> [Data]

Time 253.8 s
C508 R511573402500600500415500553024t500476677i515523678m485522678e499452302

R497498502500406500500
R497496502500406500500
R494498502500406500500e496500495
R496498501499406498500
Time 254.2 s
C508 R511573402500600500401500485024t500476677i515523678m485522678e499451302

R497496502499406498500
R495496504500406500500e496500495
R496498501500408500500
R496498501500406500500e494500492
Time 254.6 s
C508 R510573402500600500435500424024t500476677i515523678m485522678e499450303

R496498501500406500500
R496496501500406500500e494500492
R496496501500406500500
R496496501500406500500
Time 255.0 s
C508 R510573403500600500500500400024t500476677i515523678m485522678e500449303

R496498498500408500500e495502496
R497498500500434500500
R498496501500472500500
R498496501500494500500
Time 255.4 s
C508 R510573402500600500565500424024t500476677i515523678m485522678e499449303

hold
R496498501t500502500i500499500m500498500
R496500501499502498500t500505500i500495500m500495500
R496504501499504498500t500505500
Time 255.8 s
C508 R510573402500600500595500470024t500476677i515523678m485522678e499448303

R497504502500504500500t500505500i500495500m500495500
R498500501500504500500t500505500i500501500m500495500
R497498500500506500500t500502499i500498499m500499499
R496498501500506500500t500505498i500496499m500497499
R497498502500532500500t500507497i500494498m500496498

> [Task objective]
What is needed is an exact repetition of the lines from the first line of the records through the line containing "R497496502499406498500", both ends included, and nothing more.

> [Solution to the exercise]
Time 253.8 s
C508 R511573402500600500415500553024t500476677i515523678m485522678e499452302

R497498502500406500500
R497496502500406500500
R494498502500406500500e496500495
R496498501499406498500
Time 254.2 s
C508 R511573402500600500401500485024t500476677i515523678m485522678e499451302

R497496502499406498500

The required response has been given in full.